Inspired by abstract expressionist painters of the 1940s, John Chamberlain moved his pieces into a third dimension by carefully bending, shaping, and welding old sheet metal into pieces of art that capture and reflect light in tremendous ways. He used automotive sheetmetal as a medium for his art from the late 1950s all the way through his death in 2011. His pieces were influenced by the aforementioned abstract expressionism, as well as neo-dadaism, pop art, and Marcel Duchamp’s objet trouvé style.
I was lucky enough to see the above two pieces [White Thumb Four on the left and Blue Brownie on the right] at the Van Gogh Museum in Amsterdam a bit over a year ago and they’ve been stuck in my head ever since. To see these broken scraps become something intriguing and strangely beautiful tapped into the root of why I love cars to begin with. They are more than the sum of their parts. A fender is but a fender, but as part of a whole, it serves a purpose.
When staying with a fellow artist in 1957, Chamberlain was inspired by the curviture of a 1929 Ford fender he found on the property. To get it into the shape he wanted, he drove over the fender a few times with his own car. This created the creases and shapes that he was happy with, creating his first automobile-parts-as-canvas sculpture, Shortstop shown here.
As his art progressed, he learned the art of automobile sheetmetal painting in the depths of Southern California hot rod culture, debuting a few pieces with impressive metal flake and airbrushed details. Pieces like Miss Remember Ford from 1964 are exemplary of his additional learned skills.
This crude form of fender bending disappeared from his repertoire a few years later as he grew tired of critics associating his bent pieces of Cadillac with metaphorical readings like “the cost of American freedom” or other such nonsense. His art was chaotic riffing to make things appealing to the eye, and nothing more, according to the artist.
Chamberlain experimented with folded and tied foam, aluminum foil, brown paper bags, and large stainless steel sheet for a period in the late 1960s to get away from the association with car parts, but returned to his old friend the junkyard for a source by the mid 1970s. “I saw all this material just lying around against buildings, and it was in color,” he said, “so I felt I was ahead on two counts.”

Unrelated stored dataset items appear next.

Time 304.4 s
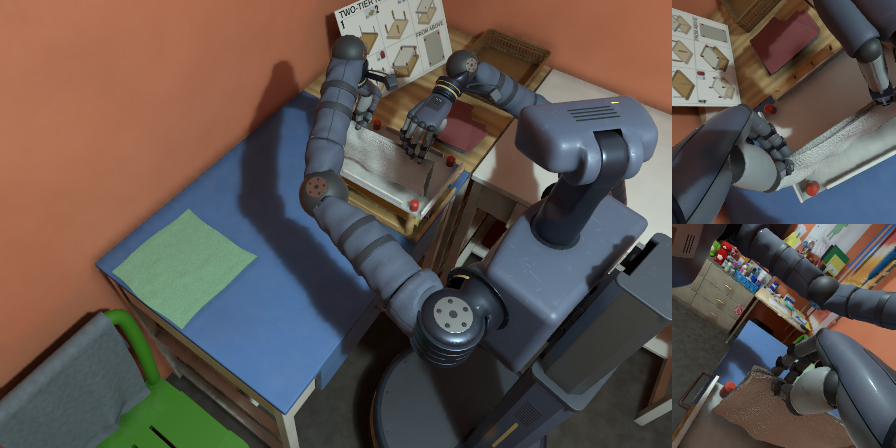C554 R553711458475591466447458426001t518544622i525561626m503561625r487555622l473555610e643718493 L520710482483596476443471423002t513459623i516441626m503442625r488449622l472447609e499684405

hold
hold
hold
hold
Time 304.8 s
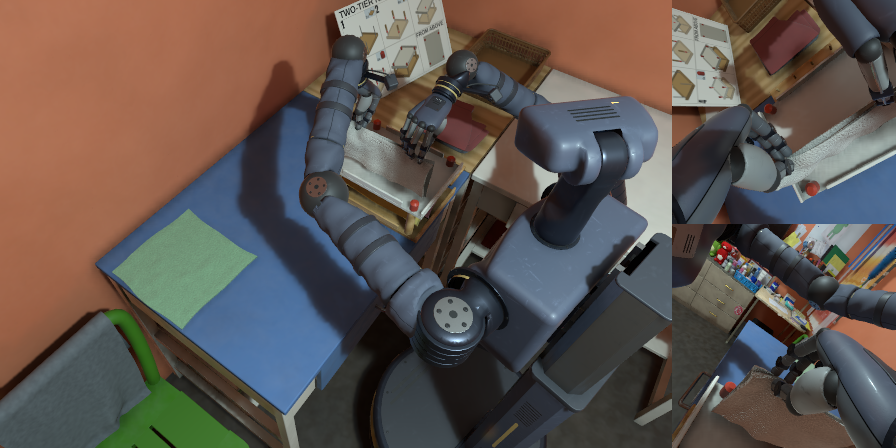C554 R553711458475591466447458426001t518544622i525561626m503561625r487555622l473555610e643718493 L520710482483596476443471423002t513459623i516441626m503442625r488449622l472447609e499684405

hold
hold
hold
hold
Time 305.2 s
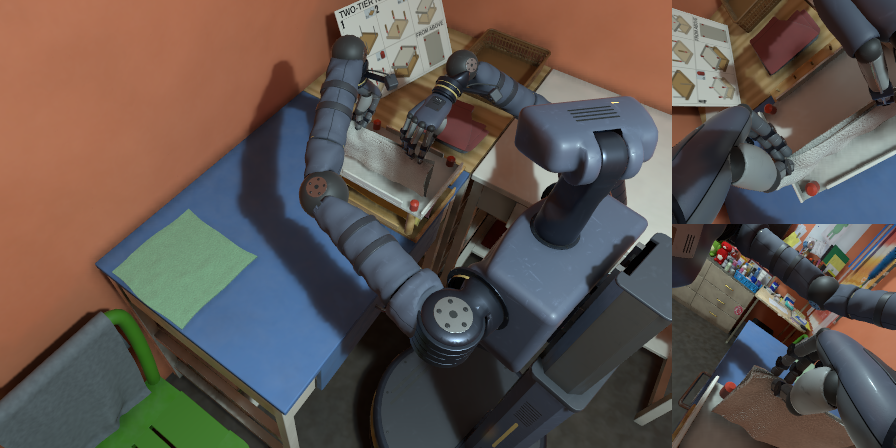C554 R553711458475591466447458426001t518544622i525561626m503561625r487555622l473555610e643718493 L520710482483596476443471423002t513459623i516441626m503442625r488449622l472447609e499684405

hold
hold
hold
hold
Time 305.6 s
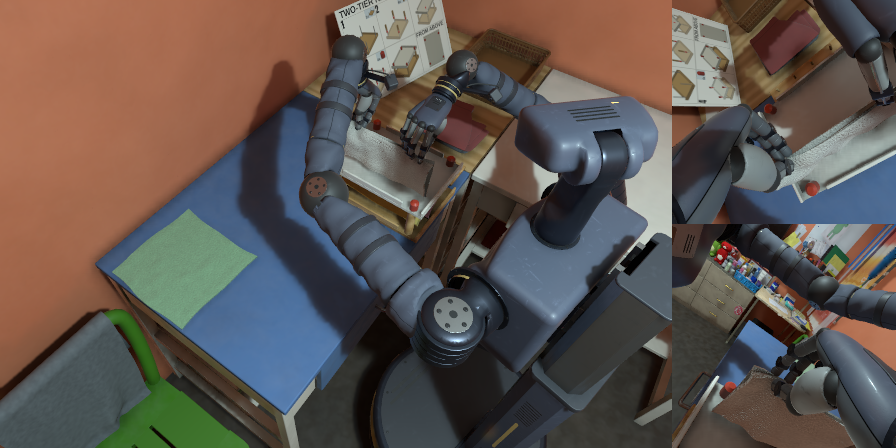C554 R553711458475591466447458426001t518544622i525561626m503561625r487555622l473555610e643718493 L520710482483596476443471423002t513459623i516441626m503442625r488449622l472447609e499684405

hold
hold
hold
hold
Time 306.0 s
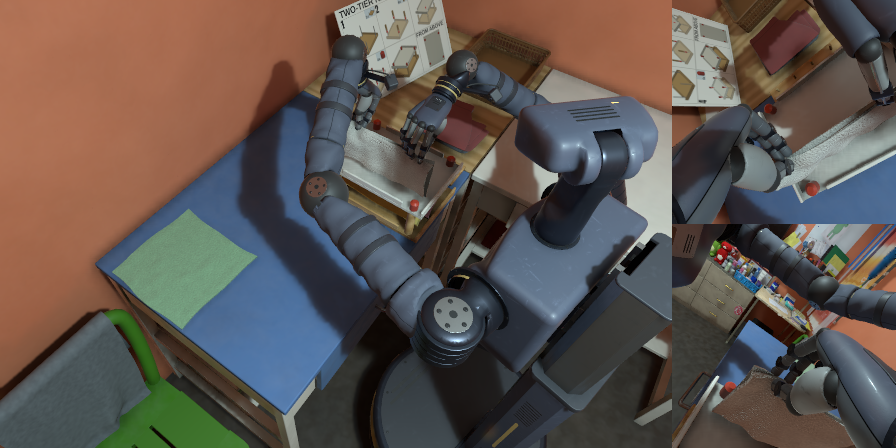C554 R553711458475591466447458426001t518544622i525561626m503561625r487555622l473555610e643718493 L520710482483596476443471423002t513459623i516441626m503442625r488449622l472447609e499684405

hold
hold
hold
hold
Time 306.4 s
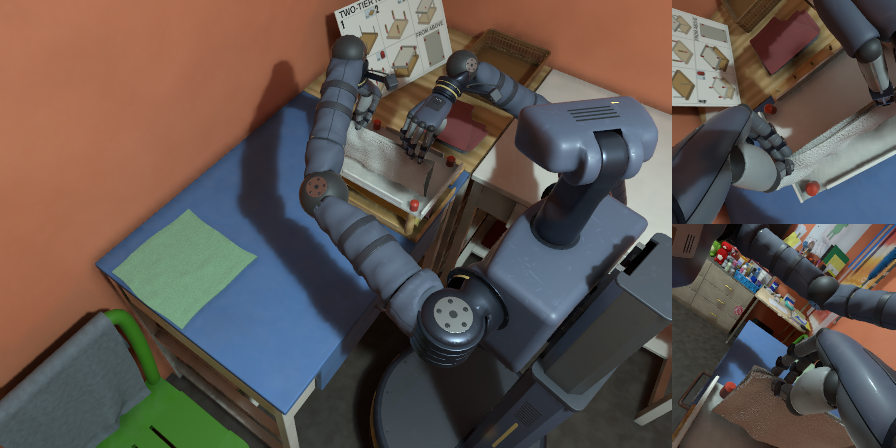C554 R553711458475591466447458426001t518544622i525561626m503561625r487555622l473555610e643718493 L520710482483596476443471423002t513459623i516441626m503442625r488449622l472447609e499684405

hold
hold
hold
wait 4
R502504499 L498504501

If you can’t see the art in a bunch of scrap metal, you’re not alone. In 1973 two of his larger pieces, weighing several hundred pounds each, were mistaken for junk outside of a Chicago gallery warehouse and were carted away to be scrapped. This anecdote is part of why I love Chamberlain’s work. Much like some of my own cars, it’s easy to mistake the complex shapes and haphazard welds for trash, but to the cognoscenti, they mean a great deal.

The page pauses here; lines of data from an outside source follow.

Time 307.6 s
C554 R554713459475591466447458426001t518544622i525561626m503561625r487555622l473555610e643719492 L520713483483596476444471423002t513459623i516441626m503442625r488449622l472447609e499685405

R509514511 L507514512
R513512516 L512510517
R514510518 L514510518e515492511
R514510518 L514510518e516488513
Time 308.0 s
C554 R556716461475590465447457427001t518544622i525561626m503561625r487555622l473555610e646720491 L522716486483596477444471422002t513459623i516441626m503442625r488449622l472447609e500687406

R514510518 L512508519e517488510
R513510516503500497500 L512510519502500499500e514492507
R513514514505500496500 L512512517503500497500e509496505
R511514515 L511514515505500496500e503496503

Most recently my wife and I attended the Palm Springs Art Museum and not doing any prior research I was pleasantly surprised to find Chamberlain’s 1988 sculpture Bees Knees among the exhibits. Of the handful of the man’s works I’ve seen thus far, I think this is my favorite. It’s a simple amalgam of plain white sheet metal interfolded with sections of chromium-plated bumper and trim. As a freestanding piece, this one allowed me to walk all the way around it and admire the way the chrome bounced the light. If you’re in the area, I highly recommend it.
When I first discovered Chamberlain’s work, I found myself trying to determine which cars provided which pieces. After a little while of looking, I’ve decided I don’t think it really matters. The artist used to refer to the broken cars in the junkyard as the manure fertilizer for his art; the waste material from one thing that becomes the life-source for something else, bringing a new entity into existence.
Would that we all aspire to re-use something once thought broken and bent beyond repair to craft something wholly new and interesting. If this is something as involved as yanking a functional engine from a wrecked car to power your hot rod, or as simple as creating a piece of art by running over an old fender and tacking some metal rod to it, in either case that piece destined to be shredded has gained new life.
Even if it’s ugly, isn’t that beautiful?